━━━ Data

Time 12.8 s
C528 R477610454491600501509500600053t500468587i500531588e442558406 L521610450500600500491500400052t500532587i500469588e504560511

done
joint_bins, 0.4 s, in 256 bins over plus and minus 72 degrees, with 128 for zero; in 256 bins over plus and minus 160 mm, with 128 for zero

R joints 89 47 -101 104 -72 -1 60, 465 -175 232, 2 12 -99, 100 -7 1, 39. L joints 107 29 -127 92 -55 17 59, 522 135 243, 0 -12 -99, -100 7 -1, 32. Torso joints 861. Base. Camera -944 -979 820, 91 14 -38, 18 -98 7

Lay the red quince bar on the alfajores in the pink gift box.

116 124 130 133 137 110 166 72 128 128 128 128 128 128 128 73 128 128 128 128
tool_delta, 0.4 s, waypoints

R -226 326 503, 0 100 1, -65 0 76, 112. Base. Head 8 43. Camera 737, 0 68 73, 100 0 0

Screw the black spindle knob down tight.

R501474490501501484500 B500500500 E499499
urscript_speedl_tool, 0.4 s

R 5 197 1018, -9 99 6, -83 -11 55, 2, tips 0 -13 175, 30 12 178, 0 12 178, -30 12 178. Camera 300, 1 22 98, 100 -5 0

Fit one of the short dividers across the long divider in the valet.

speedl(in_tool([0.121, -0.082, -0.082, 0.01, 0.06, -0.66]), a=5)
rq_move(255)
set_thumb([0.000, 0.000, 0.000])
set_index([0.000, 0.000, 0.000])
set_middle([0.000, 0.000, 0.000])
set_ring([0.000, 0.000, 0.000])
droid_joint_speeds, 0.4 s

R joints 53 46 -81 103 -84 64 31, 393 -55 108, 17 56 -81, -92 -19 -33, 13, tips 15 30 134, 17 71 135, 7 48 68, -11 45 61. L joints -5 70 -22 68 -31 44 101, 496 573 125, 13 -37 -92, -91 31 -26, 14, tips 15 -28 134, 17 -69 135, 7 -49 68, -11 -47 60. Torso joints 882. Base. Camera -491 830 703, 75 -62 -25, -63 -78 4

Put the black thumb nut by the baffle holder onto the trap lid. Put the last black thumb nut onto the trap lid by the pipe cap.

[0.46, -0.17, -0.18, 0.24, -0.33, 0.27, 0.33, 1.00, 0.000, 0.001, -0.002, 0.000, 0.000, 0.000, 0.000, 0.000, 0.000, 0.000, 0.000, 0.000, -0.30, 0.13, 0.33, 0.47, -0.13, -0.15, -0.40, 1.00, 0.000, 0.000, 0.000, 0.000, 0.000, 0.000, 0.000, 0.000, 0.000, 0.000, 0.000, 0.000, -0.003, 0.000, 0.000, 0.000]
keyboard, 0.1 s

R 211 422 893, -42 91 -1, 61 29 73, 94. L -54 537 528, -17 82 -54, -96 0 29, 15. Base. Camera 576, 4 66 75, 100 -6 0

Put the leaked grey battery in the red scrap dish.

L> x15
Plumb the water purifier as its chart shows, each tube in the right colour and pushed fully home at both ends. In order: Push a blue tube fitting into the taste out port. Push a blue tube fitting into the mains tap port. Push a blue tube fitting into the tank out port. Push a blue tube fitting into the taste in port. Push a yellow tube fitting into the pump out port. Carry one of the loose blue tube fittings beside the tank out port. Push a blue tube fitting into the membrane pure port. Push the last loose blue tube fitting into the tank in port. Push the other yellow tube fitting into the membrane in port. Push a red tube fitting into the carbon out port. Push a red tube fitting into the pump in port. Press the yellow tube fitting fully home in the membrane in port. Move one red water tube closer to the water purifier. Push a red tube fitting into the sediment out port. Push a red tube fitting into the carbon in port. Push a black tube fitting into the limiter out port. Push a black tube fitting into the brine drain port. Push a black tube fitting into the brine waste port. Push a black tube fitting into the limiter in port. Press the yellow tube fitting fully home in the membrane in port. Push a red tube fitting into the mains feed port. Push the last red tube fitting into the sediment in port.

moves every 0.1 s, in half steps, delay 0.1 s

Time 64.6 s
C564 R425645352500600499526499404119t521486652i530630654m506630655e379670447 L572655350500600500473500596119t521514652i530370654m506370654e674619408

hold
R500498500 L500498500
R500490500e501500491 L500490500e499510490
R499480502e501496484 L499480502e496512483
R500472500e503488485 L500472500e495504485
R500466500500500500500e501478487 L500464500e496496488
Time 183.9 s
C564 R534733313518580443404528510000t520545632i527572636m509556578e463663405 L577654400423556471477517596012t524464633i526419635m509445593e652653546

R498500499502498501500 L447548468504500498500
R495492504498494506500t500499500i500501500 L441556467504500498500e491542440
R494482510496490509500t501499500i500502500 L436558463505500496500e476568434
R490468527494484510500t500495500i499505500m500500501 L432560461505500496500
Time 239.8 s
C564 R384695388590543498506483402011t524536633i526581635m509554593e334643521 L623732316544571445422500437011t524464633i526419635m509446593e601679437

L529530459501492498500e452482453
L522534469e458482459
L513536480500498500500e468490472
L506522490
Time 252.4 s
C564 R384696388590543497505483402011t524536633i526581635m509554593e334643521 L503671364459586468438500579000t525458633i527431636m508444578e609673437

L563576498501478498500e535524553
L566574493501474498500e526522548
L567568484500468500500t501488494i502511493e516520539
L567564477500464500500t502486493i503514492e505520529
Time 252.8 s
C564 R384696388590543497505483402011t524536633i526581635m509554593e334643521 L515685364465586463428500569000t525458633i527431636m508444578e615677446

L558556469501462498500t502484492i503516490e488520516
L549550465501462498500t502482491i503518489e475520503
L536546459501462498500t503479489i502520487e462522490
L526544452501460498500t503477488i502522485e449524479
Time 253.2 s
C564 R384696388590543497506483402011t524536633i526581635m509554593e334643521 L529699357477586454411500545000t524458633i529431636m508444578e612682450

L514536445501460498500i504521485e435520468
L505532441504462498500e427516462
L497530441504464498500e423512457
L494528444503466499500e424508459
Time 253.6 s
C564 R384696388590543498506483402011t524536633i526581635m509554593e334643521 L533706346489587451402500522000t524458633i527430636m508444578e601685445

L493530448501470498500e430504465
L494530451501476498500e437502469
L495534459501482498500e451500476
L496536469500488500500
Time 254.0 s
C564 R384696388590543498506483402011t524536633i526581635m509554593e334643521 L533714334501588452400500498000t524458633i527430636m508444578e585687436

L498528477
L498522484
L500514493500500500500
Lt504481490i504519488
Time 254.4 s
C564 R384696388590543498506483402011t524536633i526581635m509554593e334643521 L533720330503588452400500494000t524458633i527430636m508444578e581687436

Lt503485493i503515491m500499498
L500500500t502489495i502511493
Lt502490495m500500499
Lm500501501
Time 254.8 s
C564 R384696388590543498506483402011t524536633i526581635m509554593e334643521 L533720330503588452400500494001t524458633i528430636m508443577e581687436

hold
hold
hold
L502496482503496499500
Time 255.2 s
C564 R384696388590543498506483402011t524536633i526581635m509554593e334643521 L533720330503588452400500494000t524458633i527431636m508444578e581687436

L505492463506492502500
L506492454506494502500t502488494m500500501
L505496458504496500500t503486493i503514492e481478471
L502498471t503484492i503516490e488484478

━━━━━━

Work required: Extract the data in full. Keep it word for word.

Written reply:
Time 12.8 s
C528 R477610454491600501509500600053t500468587i500531588e442558406 L521610450500600500491500400052t500532587i500469588e504560511

done
joint_bins, 0.4 s, in 256 bins over plus and minus 72 degrees, with 128 for zero; in 256 bins over plus and minus 160 mm, with 128 for zero

R joints 89 47 -101 104 -72 -1 60, 465 -175 232, 2 12 -99, 100 -7 1, 39. L joints 107 29 -127 92 -55 17 59, 522 135 243, 0 -12 -99, -100 7 -1, 32. Torso joints 861. Base. Camera -944 -979 820, 91 14 -38, 18 -98 7

Lay the red quince bar on the alfajores in the pink gift box.

116 124 130 133 137 110 166 72 128 128 128 128 128 128 128 73 128 128 128 128
tool_delta, 0.4 s, waypoints

R -226 326 503, 0 100 1, -65 0 76, 112. Base. Head 8 43. Camera 737, 0 68 73, 100 0 0

Screw the black spindle knob down tight.

R501474490501501484500 B500500500 E499499
urscript_speedl_tool, 0.4 s

R 5 197 1018, -9 99 6, -83 -11 55, 2, tips 0 -13 175, 30 12 178, 0 12 178, -30 12 178. Camera 300, 1 22 98, 100 -5 0

Fit one of the short dividers across the long divider in the valet.

speedl(in_tool([0.121, -0.082, -0.082, 0.01, 0.06, -0.66]), a=5)
rq_move(255)
set_thumb([0.000, 0.000, 0.000])
set_index([0.000, 0.000, 0.000])
set_middle([0.000, 0.000, 0.000])
set_ring([0.000, 0.000, 0.000])
droid_joint_speeds, 0.4 s

R joints 53 46 -81 103 -84 64 31, 393 -55 108, 17 56 -81, -92 -19 -33, 13, tips 15 30 134, 17 71 135, 7 48 68, -11 45 61. L joints -5 70 -22 68 -31 44 101, 496 573 125, 13 -37 -92, -91 31 -26, 14, tips 15 -28 134, 17 -69 135, 7 -49 68, -11 -47 60. Torso joints 882. Base. Camera -491 830 703, 75 -62 -25, -63 -78 4

Put the black thumb nut by the baffle holder onto the trap lid. Put the last black thumb nut onto the trap lid by the pipe cap.

[0.46, -0.17, -0.18, 0.24, -0.33, 0.27, 0.33, 1.00, 0.000, 0.001, -0.002, 0.000, 0.000, 0.000, 0.000, 0.000, 0.000, 0.000, 0.000, 0.000, -0.30, 0.13, 0.33, 0.47, -0.13, -0.15, -0.40, 1.00, 0.000, 0.000, 0.000, 0.000, 0.000, 0.000, 0.000, 0.000, 0.000, 0.000, 0.000, 0.000, -0.003, 0.000, 0.000, 0.000]
keyboard, 0.1 s

R 211 422 893, -42 91 -1, 61 29 73, 94. L -54 537 528, -17 82 -54, -96 0 29, 15. Base. Camera 576, 4 66 75, 100 -6 0

Put the leaked grey battery in the red scrap dish.

L> x15
Plumb the water purifier as its chart shows, each tube in the right colour and pushed fully home at both ends. In order: Push a blue tube fitting into the taste out port. Push a blue tube fitting into the mains tap port. Push a blue tube fitting into the tank out port. Push a blue tube fitting into the taste in port. Push a yellow tube fitting into the pump out port. Carry one of the loose blue tube fittings beside the tank out port. Push a blue tube fitting into the membrane pure port. Push the last loose blue tube fitting into the tank in port. Push the other yellow tube fitting into the membrane in port. Push a red tube fitting into the carbon out port. Push a red tube fitting into the pump in port. Press the yellow tube fitting fully home in the membrane in port. Move one red water tube closer to the water purifier. Push a red tube fitting into the sediment out port. Push a red tube fitting into the carbon in port. Push a black tube fitting into the limiter out port. Push a black tube fitting into the brine drain port. Push a black tube fitting into the brine waste port. Push a black tube fitting into the limiter in port. Press the yellow tube fitting fully home in the membrane in port. Push a red tube fitting into the mains feed port. Push the last red tube fitting into the sediment in port.

moves every 0.1 s, in half steps, delay 0.1 s

Time 64.6 s
C564 R425645352500600499526499404119t521486652i530630654m506630655e379670447 L572655350500600500473500596119t521514652i530370654m506370654e674619408

hold
R500498500 L500498500
R500490500e501500491 L500490500e499510490
R499480502e501496484 L499480502e496512483
R500472500e503488485 L500472500e495504485
R500466500500500500500e501478487 L500464500e496496488
Time 183.9 s
C564 R534733313518580443404528510000t520545632i527572636m509556578e463663405 L577654400423556471477517596012t524464633i526419635m509445593e652653546

R498500499502498501500 L447548468504500498500
R495492504498494506500t500499500i500501500 L441556467504500498500e491542440
R494482510496490509500t501499500i500502500 L436558463505500496500e476568434
R490468527494484510500t500495500i499505500m500500501 L432560461505500496500
Time 239.8 s
C564 R384695388590543498506483402011t524536633i526581635m509554593e334643521 L623732316544571445422500437011t524464633i526419635m509446593e601679437

L529530459501492498500e452482453
L522534469e458482459
L513536480500498500500e468490472
L506522490
Time 252.4 s
C564 R384696388590543497505483402011t524536633i526581635m509554593e334643521 L503671364459586468438500579000t525458633i527431636m508444578e609673437

L563576498501478498500e535524553
L566574493501474498500e526522548
L567568484500468500500t501488494i502511493e516520539
L567564477500464500500t502486493i503514492e505520529
Time 252.8 s
C564 R384696388590543497505483402011t524536633i526581635m509554593e334643521 L515685364465586463428500569000t525458633i527431636m508444578e615677446

L558556469501462498500t502484492i503516490e488520516
L549550465501462498500t502482491i503518489e475520503
L536546459501462498500t503479489i502520487e462522490
L526544452501460498500t503477488i502522485e449524479
Time 253.2 s
C564 R384696388590543497506483402011t524536633i526581635m509554593e334643521 L529699357477586454411500545000t524458633i529431636m508444578e612682450

L514536445501460498500i504521485e435520468
L505532441504462498500e427516462
L497530441504464498500e423512457
L494528444503466499500e424508459
Time 253.6 s
C564 R384696388590543498506483402011t524536633i526581635m509554593e334643521 L533706346489587451402500522000t524458633i527430636m508444578e601685445

L493530448501470498500e430504465
L494530451501476498500e437502469
L495534459501482498500e451500476
L496536469500488500500
Time 254.0 s
C564 R384696388590543498506483402011t524536633i526581635m509554593e334643521 L533714334501588452400500498000t524458633i527430636m508444578e585687436

L498528477
L498522484
L500514493500500500500
Lt504481490i504519488
Time 254.4 s
C564 R384696388590543498506483402011t524536633i526581635m509554593e334643521 L533720330503588452400500494000t524458633i527430636m508444578e581687436

Lt503485493i503515491m500499498
L500500500t502489495i502511493
Lt502490495m500500499
Lm500501501
Time 254.8 s
C564 R384696388590543498506483402011t524536633i526581635m509554593e334643521 L533720330503588452400500494001t524458633i528430636m508443577e581687436

hold
hold
hold
L502496482503496499500
Time 255.2 s
C564 R384696388590543498506483402011t524536633i526581635m509554593e334643521 L533720330503588452400500494000t524458633i527431636m508444578e581687436

L505492463506492502500
L506492454506494502500t502488494m500500501
L505496458504496500500t503486493i503514492e481478471
L502498471t503484492i503516490e488484478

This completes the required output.